The command line output will print several credible intervals for the causal locus, as well as a single point estimate of its location. If the -o
option is included, full output for each genomic bin will be written to that file. This is a tab-delimited three-column format with the first row labeling the columns.
Bin start (bp) MLE allele freq. LOD score
0 0.4875 0.52
100 0.4875 0.52
200 0.4875 0.52
300 0.4875 0.52
400 0.4875 0.52
...
218300 0.0775 71.24
218400 0.0775 71.22
218500 0.0775 71.20
218600 0.0775 71.17
218700 0.0800 71.15
The output plots visualize the raw count data along with the estimated model parameters. The red and blue plus marks are raw measurements from individual markers, reported in the input data. Each input experiment is a different color. The shaded red region is a credible interval around the posterior distribution of the true allele frequency. The green line is the LOD score along the genome, with scale on the right axis. The gray bar shades the 90% credible interval around the QTL peak.

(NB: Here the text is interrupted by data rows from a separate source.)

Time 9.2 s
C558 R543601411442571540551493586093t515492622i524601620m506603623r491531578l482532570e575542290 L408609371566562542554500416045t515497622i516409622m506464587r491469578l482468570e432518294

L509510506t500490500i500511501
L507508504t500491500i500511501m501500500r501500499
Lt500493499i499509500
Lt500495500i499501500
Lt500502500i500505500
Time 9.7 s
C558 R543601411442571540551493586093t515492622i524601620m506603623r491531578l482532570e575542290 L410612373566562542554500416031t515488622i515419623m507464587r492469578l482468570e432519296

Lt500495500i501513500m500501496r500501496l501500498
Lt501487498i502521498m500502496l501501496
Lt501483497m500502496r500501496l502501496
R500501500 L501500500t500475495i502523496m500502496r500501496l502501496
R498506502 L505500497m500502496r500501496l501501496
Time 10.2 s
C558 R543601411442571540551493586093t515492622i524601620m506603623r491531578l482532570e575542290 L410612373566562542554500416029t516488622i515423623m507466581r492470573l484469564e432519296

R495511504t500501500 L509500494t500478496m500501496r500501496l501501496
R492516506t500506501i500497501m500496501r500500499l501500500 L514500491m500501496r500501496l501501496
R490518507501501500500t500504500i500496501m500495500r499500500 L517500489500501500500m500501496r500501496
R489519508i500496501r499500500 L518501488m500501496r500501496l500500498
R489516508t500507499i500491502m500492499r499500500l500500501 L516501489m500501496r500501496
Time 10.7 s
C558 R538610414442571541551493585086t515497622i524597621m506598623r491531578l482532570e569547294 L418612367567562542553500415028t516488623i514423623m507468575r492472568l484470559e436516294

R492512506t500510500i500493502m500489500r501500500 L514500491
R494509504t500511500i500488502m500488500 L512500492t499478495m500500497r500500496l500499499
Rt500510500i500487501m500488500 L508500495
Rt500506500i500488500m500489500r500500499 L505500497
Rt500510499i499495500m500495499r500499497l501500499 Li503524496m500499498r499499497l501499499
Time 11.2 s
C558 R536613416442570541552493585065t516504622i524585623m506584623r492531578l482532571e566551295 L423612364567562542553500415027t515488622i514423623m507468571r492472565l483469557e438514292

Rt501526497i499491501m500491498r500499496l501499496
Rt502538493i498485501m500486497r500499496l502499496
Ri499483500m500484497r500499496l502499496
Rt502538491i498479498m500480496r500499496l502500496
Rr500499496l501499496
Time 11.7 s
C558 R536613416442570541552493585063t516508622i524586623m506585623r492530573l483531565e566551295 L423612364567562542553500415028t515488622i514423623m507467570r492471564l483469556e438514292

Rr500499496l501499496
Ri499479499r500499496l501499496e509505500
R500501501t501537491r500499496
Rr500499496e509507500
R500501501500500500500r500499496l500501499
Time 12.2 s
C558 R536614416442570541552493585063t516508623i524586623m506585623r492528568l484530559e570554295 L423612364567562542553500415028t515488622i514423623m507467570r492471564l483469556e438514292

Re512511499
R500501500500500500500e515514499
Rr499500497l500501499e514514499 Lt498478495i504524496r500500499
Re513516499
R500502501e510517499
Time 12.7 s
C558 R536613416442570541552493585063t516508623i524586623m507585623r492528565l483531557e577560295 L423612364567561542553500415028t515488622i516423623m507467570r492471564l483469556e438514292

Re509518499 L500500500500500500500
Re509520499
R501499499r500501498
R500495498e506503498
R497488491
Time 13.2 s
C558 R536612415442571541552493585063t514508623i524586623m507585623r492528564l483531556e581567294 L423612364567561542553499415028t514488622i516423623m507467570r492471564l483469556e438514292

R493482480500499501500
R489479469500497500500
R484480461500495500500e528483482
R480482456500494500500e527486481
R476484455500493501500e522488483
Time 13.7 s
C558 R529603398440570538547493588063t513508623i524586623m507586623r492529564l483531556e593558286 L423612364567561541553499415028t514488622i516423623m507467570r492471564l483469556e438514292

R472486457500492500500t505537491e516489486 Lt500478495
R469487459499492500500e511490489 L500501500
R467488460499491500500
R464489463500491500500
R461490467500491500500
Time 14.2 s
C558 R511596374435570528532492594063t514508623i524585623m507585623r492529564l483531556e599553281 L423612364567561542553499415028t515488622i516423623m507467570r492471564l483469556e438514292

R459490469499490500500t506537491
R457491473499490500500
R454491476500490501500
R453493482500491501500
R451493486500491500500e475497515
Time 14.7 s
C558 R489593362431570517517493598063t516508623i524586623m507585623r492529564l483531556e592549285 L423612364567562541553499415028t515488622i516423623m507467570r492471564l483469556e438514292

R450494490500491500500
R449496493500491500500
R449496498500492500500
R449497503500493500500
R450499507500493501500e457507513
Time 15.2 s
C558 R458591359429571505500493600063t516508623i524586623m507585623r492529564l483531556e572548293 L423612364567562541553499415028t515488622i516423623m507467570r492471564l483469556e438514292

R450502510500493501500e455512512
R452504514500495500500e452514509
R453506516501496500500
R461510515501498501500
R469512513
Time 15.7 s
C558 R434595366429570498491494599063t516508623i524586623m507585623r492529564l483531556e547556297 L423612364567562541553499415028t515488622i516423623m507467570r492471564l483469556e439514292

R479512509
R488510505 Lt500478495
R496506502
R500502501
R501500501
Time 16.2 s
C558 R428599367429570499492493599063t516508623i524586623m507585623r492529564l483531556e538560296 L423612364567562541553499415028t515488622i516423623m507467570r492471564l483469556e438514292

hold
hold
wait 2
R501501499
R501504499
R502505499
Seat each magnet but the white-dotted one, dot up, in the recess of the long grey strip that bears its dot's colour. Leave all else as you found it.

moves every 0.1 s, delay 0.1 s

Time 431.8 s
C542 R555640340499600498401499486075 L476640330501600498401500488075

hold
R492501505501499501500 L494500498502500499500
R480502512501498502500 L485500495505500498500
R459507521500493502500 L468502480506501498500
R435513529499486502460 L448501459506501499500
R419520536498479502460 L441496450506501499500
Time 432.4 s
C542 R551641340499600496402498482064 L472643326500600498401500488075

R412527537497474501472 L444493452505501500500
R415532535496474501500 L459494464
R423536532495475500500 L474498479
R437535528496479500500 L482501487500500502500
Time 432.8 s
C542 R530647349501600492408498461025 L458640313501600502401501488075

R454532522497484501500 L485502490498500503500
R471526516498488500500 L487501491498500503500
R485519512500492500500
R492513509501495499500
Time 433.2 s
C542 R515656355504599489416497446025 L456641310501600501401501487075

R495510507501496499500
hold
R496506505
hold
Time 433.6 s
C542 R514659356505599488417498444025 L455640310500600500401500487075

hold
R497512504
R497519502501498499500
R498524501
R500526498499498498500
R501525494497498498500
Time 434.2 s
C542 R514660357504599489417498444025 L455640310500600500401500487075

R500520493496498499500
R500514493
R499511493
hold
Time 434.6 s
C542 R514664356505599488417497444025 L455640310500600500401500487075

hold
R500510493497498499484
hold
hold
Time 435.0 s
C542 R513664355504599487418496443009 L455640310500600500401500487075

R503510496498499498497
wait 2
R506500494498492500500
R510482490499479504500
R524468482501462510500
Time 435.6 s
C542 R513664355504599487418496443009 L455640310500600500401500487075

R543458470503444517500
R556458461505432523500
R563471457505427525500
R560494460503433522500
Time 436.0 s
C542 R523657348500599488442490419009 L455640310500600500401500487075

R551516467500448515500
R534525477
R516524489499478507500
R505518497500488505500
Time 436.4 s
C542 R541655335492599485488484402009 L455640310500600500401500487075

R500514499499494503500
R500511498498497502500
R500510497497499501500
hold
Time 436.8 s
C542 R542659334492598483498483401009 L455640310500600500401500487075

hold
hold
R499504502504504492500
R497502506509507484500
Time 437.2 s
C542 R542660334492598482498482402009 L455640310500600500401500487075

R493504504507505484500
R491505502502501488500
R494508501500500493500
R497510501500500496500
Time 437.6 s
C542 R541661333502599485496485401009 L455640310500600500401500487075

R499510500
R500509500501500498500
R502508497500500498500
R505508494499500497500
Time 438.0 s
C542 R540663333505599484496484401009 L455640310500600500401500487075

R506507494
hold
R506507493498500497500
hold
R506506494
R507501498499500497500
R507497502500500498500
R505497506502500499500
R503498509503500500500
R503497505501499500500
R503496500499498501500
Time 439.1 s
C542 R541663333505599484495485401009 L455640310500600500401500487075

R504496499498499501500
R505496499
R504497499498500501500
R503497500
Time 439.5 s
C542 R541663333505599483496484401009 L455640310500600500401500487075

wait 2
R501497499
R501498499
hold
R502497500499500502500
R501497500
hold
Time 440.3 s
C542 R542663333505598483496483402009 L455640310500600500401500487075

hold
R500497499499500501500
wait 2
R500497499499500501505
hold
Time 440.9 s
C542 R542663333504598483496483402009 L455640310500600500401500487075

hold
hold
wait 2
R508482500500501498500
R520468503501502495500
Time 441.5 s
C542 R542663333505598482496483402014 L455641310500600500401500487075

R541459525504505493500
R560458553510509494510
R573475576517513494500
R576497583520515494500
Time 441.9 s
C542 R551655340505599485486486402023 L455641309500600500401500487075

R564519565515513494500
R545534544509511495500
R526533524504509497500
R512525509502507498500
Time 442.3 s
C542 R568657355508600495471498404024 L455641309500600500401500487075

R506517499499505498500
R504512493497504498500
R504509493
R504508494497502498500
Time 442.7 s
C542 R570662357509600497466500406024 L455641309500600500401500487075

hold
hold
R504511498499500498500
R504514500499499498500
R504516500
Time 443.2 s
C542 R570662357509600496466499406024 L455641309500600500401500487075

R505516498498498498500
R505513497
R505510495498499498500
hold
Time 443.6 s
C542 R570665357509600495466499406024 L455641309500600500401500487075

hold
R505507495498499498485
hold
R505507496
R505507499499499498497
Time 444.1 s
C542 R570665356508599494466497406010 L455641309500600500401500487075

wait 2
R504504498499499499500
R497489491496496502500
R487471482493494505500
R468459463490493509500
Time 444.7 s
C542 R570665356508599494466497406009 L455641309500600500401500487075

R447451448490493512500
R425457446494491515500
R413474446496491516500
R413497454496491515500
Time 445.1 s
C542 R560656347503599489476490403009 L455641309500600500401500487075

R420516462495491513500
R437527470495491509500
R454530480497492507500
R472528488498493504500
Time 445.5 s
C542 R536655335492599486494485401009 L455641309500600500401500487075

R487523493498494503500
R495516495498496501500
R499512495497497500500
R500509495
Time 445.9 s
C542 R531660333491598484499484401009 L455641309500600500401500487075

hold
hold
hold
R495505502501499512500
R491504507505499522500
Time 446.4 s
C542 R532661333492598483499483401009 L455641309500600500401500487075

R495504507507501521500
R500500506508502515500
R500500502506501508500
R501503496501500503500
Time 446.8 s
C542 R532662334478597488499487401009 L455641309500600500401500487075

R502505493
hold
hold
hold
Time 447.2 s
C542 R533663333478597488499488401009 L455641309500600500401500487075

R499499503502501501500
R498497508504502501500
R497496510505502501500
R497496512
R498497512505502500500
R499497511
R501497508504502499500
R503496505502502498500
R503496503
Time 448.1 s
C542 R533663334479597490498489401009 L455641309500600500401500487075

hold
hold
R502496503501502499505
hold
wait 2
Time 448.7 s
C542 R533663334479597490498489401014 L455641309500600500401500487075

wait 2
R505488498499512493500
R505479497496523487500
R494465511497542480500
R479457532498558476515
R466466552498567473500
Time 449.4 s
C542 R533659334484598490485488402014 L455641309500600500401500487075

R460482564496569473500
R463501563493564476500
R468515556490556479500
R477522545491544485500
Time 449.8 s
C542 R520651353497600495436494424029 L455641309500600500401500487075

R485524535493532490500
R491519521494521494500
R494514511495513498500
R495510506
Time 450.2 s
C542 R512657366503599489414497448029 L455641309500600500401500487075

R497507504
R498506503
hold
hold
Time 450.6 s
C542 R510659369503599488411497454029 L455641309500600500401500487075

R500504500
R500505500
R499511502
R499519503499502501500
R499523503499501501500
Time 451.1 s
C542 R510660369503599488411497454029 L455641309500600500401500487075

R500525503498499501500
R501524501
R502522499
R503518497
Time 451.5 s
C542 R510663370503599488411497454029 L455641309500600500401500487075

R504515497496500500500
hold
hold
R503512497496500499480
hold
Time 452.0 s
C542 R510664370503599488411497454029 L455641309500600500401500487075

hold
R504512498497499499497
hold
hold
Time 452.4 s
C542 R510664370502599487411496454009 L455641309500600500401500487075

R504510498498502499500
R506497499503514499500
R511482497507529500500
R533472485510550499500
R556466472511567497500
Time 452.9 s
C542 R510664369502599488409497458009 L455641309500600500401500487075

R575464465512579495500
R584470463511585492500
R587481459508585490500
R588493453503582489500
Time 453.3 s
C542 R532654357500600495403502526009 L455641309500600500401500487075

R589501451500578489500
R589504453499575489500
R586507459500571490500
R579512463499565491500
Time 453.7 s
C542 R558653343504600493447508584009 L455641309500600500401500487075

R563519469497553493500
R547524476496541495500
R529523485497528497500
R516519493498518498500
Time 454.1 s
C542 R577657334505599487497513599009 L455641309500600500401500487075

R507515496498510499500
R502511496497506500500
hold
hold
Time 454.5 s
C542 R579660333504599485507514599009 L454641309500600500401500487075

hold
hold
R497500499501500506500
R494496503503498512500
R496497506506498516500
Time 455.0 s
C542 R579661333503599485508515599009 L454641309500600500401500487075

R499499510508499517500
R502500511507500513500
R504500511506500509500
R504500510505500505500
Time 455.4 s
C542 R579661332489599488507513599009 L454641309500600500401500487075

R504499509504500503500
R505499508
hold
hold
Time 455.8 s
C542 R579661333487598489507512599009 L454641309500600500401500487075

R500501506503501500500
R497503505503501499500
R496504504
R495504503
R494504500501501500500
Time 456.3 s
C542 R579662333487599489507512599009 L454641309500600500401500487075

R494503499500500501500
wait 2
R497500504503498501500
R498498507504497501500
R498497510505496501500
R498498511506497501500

When interpreting the results, a careful consideration of the modeling assumptions is necessary. From current experience, the following assumptions are the most important:
- Uniform recombination rate across the genome, and in particular, equal (symmetic) around a QTL peak
- Uncorrelated errors in allele frequency noise
- Equal DNA representation from each member of the pool in the sequenced library
- Relatively accurate allele frequency calls for the input count data
Current work is aimed at reducing the dependence on these assumptions. One hedge is to reduce the pool size when computing peak intervals, since this approximately reflects the additional noise from e.g. pooling heterogeneity.
- How can I learn more about the details and motivations behind Multipool?
For now, the best bet is to read the paper. As this wiki grows, it will become a better resource for this task.
- Can Multipool find and report multiple QTLs?
Currently, no. The assumptions of the model require that only a single causal locus be active in the analyzed region. Regions with multiple apparent QTLs should be analyzed separately (that is, the count data files should be split). In practice, multiple QTLs would only cause Multipool problems if they were so close as to be linked and distort the decay of the allele frequencies back to the expected 50% away from a QTL.
- How do I report a bug in the software or request a clarification in usage?
The quickest way currently is to email Matt Edwards. You can also add an issue through Github, which I'll use to track feature requests and bug reports.